All laid-off employees will be given severance packages that are “at least equivalent to full base pay through December 31, 2020,” Baker wrote. Mozilla Corporation is a subsidiary of the Mozilla Foundation, a nonprofit.

Revenue problems

Mozilla Corporation gets the vast majority of its revenue (which totaled $435.7 million in 2018) from search engines who pay to be the default search option in Firefox in different parts of the world, including Google, Yandex, and Baidu.

Baker’s announcement and memo didn’t say exactly how the pandemic lowered revenue. Computerworld wrote yesterday that, with Firefox’s search deals, “a shrinking [browser market] share impacts finances. Even if the effects are not immediate and direct, then they’re likely to show up mid-term or when contracts come up for renewal.” A Mozilla financial statement says it has contracts with search engine providers that expire in November 2020.

Those contracts don’t provide guaranteed payouts. When contacted by Ars, a Mozilla spokesperson said that “Firefox’s revenue is subject to the overall trend of the search market and our product performance, versus a guaranteed payment.”
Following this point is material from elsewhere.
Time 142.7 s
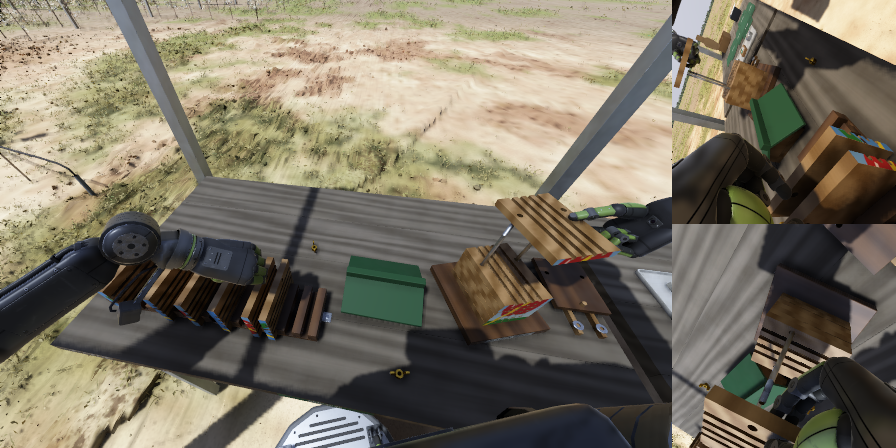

The pandemic may also harm Mozilla’s attempt to diversify revenue by offering subscriptions for products outside of its Firefox flagship. Baker’s memo to employees yesterday said Mozilla will try to turn things around by “ship[ping] new products faster and develop[ing] new revenue streams. Our initial investments will be Pocket, Hubs, VPN, Web Assembly, and security and privacy products. In addition, we are creating a new Design and UX team to support these products and a new applied Machine Learning team that will help our products include ML features.”
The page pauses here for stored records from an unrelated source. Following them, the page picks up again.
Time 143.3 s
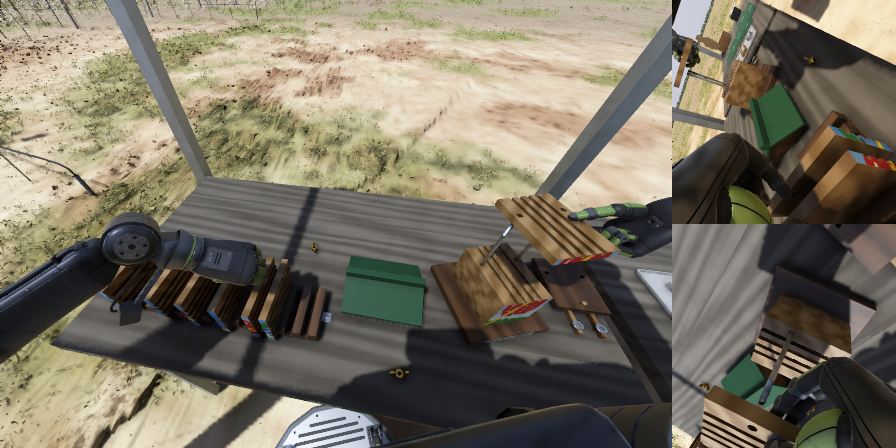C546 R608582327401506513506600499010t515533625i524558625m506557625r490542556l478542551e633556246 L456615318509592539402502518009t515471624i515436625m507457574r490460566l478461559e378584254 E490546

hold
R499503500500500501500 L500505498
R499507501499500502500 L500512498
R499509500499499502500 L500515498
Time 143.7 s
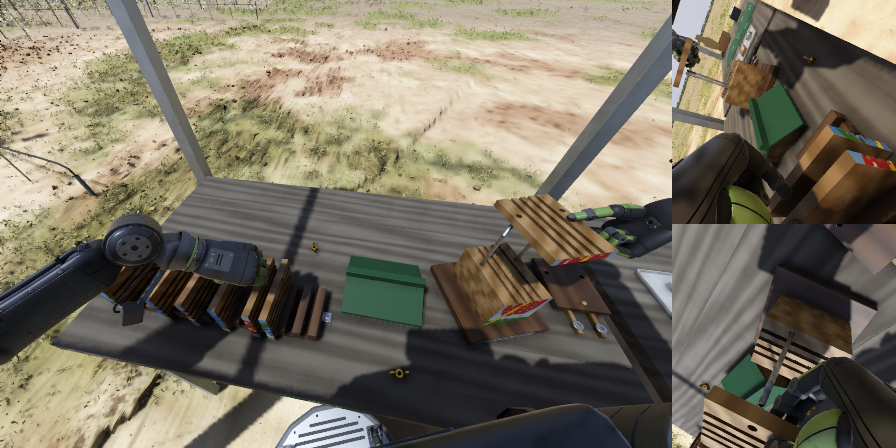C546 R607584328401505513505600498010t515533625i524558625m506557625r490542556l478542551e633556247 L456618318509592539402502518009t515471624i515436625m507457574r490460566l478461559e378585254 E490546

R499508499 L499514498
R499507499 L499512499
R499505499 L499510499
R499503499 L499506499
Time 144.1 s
Mozilla previously laid off 70 employees in January, and a memo Baker sent at that time may shed light on the company’s latest struggles. In the January memo, published by TechCrunch, Baker explained that “we expected to be earning revenue in 2019 and 2020 from new subscription products as well as higher revenue from sources outside of search. This did not happen.”

“Living within our means”

Mozilla “underestimated how long it would take to build and ship new, revenue-generating products,” she also wrote in the January memo. Mozilla thus “decided to take a more conservative approach to projecting our revenue for 2020” and “agreed to a principle of living within our means, of not spending more than we earn for the foreseeable future.”

But that more conservative 2020 budget plan was disrupted by the pandemic, as evidenced by Baker’s statement yesterday that “our pre-COVID plan was no longer workable.” While the pandemic is a reminder that a company’s revenue-generating ability can change quickly and unexpectedly, Baker wrote that yesterday’s cuts and reorganization are intended to make Mozilla financially sustainable for “the COVID and post-COVID eras.”

“We did not simply ‘trim,'” Baker wrote in the memo. “We did not approach this as a stop-gap or a way to get us through the next few months. We looked at what Mozilla Corporation needs to do to be sustainable and have impact over time. Then we reshaped the organization to meet this, mapping the critical roles and skill sets required to deliver on this outcome.”